New data shows that UK property values have fallen, but lenders are keeping their cool during the summer slowdown
Summers don’t tend to last long in the UK. So when the sun comes out, the pavements outside London’s pubs fill up with thirsty office workers come early evening. At least a few real estate lenders have been among them during the last couple of weeks.
“By 5pm, people are heading to the pub,” one senior banker told me this week. “And why not? No one is answering the phone. It’s the best place to find out what’s going on.”
The serious point that the banker was making is that information is at a premium in UK real estate at the moment. With the traditional summer slowdown coming soon after the shock of the EU referendum, it is difficult, if not impossible, to gauge the true state of the market.
Although there is a definite lull, many insist that business has not ground to a halt and point to several reasons why lending will in fact begin to pick up. Financings have continued to close, many of which were agreed in principle before the June referendum, they say. There are also claims that some lenders are busy issuing terms to visiting foreign investors, which are scoping the London market with a view to taking advantage of the weakened pound.
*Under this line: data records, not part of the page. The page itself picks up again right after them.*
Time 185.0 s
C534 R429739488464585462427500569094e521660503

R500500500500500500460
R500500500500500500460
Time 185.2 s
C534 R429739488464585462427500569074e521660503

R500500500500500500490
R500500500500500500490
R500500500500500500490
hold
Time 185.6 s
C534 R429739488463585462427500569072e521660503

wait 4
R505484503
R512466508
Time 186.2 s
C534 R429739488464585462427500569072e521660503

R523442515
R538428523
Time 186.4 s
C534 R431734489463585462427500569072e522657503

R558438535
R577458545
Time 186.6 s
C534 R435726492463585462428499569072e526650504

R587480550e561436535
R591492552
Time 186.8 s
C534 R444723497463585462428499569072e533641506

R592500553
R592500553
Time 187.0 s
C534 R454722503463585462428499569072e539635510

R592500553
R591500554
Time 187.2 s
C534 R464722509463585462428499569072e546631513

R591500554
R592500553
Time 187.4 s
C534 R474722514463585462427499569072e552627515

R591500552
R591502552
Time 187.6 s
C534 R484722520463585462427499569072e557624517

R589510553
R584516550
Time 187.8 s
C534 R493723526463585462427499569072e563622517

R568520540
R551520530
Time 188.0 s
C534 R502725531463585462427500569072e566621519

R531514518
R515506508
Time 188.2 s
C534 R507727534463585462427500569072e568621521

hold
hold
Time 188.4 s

The great unknown hanging over the market this summer is the extent to which commercial property values will fall as a result of the Brexit vote. But the feeling among lenders is that, come September, enough investors will decide that they cannot simply sit on their hands all year. Those investors will seek a discount, but the hope is that there will be enough demand to stop capital values from plummeting.
Data published this week provided some measure of the market. The latest monthly IPD index, the UK’s widely-tracked commercial property databank, recorded a 2.8 percent drop in capital values during July, the greatest fall seen since March 2009. Central London offices were worst affected, with a 3.6 percent decline in values.
The total return across the index fell from 0.2 percent in June to minus 2.4 percent in July. It didn’t make for happy reading.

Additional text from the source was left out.